Le Garagiste juillet 2018

Le Garagiste juillet 2018
Le Garagiste juillet 2018

L’édition de juillet 2018 du magazine Le Garagiste est maintenant disponible en ligne. Vous pouvez la consulter ici, mais d’abord, quelques mots du rédacteur en chef du magazine, Michel Beaunoyer.

Comme des partenaires

Performances, chiffres, ventes, profits. Oui, mais derrière tout ça, les relations humaines sont encore déterminantes.

Tout va terriblement vite aujourd’hui. Je ne vous apprends rien. Les outils de communication modernes nous ont permis d’accélérer et de multiplier les échanges entre amis et partenaires, et dans le cas qui nous intéresse, entre clients et fournisseurs.

C’est en discutant récemment avec Réjean Lortie de CARQUEST que m’est venue l’idée du thème de cette chronique. Il expliquait comment, lorsqu’il a commencé à construire son réseau de clients, le fait d’organiser des ligues de sports récréatifs a été un levier qui lui est encore utile aujourd’hui.

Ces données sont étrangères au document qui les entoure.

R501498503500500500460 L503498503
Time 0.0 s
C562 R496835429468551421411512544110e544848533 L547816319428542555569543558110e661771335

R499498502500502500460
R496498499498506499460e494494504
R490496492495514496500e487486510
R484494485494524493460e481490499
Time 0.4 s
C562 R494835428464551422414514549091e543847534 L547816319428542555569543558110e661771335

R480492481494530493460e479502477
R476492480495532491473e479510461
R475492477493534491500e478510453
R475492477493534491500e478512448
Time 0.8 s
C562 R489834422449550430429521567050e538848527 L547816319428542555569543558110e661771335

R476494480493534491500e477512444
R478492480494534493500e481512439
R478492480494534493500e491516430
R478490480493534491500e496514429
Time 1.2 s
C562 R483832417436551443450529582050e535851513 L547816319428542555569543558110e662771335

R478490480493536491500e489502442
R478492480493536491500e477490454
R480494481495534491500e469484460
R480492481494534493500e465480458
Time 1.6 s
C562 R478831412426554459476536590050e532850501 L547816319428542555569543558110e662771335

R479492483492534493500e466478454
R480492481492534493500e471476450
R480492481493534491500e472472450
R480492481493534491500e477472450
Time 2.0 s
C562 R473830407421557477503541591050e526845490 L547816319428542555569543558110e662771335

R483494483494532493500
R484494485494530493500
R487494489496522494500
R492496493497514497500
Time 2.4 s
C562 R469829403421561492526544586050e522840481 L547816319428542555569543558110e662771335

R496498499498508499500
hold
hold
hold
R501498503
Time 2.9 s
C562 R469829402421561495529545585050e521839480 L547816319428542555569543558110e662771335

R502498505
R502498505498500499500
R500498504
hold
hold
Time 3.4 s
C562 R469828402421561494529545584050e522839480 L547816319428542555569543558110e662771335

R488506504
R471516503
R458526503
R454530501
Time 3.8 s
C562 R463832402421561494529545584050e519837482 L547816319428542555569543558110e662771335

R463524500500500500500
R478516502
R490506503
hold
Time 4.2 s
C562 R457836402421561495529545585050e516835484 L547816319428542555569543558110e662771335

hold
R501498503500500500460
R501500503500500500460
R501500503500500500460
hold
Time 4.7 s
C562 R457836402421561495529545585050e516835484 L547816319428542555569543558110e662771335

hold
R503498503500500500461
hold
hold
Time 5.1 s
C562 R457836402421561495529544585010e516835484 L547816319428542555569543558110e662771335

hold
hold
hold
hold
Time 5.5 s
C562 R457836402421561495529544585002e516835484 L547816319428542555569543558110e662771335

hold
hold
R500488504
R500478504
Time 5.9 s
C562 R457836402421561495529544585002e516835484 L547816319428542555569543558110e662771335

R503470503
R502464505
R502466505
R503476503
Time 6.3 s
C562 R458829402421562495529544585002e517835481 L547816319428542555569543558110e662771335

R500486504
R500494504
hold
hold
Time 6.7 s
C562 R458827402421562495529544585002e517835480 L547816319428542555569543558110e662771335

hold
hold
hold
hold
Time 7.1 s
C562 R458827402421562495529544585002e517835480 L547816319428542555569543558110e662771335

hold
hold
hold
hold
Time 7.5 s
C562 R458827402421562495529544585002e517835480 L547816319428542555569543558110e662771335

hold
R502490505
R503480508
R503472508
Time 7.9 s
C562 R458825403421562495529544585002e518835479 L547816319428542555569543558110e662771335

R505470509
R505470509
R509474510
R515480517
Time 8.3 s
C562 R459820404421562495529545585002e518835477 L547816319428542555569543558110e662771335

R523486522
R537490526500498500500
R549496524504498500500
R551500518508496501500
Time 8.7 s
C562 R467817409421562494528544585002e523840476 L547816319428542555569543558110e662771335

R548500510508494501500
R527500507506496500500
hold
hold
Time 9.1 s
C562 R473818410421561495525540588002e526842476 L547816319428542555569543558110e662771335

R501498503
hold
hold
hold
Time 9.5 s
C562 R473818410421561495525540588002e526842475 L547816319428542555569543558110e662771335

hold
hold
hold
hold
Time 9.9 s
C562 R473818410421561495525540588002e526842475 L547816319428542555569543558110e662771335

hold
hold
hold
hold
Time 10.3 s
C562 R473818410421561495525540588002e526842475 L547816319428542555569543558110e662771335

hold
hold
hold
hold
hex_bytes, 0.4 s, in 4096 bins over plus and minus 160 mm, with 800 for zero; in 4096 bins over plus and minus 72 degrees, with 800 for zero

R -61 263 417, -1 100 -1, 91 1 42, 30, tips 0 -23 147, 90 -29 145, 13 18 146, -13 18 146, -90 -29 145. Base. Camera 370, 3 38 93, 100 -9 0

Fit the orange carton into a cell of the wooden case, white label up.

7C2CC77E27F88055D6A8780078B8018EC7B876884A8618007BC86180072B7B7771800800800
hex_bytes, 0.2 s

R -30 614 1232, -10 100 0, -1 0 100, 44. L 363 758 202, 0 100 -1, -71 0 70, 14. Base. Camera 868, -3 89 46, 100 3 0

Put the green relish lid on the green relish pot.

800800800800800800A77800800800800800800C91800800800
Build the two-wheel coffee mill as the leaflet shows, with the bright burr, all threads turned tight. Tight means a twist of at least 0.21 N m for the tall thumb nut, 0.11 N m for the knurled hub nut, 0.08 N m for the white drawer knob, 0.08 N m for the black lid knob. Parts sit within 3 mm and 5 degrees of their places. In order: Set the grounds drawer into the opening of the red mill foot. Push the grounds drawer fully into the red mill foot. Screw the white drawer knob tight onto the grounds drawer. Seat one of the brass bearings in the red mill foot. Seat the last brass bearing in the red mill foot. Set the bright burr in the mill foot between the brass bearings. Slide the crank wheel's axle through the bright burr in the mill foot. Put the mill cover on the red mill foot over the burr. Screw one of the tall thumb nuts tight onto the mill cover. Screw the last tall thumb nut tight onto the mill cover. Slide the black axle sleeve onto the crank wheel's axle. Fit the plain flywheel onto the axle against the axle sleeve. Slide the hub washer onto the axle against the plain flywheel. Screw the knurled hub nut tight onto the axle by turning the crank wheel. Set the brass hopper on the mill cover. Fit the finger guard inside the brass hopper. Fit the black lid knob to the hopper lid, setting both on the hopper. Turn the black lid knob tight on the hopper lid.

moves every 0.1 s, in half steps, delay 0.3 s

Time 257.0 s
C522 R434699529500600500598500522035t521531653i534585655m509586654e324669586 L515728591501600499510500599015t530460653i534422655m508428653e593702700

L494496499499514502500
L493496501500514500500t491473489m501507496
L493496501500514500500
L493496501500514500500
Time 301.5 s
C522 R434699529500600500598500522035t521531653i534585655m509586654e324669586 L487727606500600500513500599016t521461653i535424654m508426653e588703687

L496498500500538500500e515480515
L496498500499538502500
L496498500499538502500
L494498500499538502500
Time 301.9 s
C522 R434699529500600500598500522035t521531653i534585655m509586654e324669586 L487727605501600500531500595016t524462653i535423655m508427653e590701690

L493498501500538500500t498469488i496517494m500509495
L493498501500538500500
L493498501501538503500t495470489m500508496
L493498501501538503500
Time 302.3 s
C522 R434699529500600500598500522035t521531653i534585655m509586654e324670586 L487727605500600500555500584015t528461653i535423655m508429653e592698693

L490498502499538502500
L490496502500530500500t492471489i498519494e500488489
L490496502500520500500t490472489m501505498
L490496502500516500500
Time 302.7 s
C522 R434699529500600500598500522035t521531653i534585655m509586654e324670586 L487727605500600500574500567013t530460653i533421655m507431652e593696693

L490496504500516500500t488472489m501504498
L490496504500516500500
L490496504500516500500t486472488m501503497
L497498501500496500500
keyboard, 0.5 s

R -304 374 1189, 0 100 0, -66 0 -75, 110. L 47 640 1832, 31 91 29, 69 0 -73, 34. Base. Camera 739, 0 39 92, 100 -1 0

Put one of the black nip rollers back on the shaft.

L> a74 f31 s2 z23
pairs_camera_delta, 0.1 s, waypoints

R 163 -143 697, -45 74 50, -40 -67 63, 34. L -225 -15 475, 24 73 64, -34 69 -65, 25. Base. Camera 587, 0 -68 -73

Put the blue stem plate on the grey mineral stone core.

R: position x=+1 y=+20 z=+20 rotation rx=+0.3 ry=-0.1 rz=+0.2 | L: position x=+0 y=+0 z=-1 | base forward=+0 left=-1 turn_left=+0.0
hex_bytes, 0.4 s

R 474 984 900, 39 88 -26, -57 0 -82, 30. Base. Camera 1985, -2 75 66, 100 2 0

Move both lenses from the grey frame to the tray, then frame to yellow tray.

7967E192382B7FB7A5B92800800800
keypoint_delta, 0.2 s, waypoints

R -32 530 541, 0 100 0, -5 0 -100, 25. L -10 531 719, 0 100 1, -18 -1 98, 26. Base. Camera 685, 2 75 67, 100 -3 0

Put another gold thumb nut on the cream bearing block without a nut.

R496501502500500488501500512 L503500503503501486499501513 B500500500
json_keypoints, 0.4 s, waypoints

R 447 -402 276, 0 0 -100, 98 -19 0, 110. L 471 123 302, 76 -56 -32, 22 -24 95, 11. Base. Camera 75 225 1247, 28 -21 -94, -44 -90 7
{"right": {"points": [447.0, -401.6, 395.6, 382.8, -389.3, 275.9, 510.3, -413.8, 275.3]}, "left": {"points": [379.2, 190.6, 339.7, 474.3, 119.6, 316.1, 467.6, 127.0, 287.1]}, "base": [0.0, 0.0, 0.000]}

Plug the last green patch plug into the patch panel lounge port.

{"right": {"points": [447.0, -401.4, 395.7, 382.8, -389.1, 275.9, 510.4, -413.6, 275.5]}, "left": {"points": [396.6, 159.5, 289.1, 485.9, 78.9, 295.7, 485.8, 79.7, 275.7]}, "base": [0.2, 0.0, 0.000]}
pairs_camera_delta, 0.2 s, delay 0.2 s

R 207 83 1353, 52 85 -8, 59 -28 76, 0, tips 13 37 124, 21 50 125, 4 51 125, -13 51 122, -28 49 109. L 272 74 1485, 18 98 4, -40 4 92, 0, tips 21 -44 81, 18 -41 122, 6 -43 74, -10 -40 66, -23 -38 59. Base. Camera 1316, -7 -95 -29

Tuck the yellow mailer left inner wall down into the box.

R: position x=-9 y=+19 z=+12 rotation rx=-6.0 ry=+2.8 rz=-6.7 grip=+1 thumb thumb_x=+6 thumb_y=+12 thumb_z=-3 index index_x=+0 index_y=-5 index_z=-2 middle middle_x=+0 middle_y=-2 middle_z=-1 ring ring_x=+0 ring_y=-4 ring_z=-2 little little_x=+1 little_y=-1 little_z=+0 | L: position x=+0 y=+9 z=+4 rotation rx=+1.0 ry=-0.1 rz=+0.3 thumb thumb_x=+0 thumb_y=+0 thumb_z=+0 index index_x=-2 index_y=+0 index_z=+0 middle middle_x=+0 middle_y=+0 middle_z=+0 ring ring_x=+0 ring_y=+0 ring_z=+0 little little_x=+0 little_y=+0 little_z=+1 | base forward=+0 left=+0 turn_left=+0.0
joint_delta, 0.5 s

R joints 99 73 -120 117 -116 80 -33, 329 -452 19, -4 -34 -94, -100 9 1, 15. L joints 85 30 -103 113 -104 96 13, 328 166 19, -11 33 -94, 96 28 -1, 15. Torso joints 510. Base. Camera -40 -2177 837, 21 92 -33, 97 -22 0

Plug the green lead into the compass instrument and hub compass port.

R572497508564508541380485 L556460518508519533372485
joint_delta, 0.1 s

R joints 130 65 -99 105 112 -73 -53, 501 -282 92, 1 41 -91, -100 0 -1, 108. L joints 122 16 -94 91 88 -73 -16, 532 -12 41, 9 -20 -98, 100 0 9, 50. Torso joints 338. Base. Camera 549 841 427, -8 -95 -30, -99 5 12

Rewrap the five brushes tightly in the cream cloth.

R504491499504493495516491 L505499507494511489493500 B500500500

On ne parle pas business ; on s’amuse, on apprend à se connaître et on a hâte de se revoir la semaine suivante.

Des partenaires

On parle encore de relations d’affaires, mais de plus en plus, j’entends parler de partenariats. Meilleurs résultats, différente approche. Comment peut-on aider les gens ? Comment les solutions que nous leur proposons vont-elles les aider à faire progresser leurs propres entreprises ? Ce type de relations que devraient tisser vos fournisseurs avec vous, vous pouvez aussi les appliquer avec vos clients.

Vous le faites peut-être déjà, mais pas toujours, semble-t-il.

On propose encore machinalement les pièces les moins chères sans demander plus d’information sur le client, sur ses besoins et l’utilisation qu’il fait de son véhicule. Le fait de glisser dans la tête du client cette approche de partenariat me semble gagnant. Comme si on lui disait : « Nous formons une équipe. Tu as besoin d’un véhicule fiable et bien entretenu, et je suis le spécialiste qui va s’en charger. » Ce client va-t-il négocier sur les prix ou aller chez un concurrent si vous établissez ce partenariat ? Je ne pense pas.

Je réalise en cours de route que ma progression dans l’industrie du marché secondaire de l’automobile ne repose pas tant sur le nombre de gens que je connais, mais plutôt sur la nature de la relation que j’entretiens avec eux. Puis-je sortir du champ de mes propres intérêts et partager les leurs ? Je crois que cela fait toute la différence.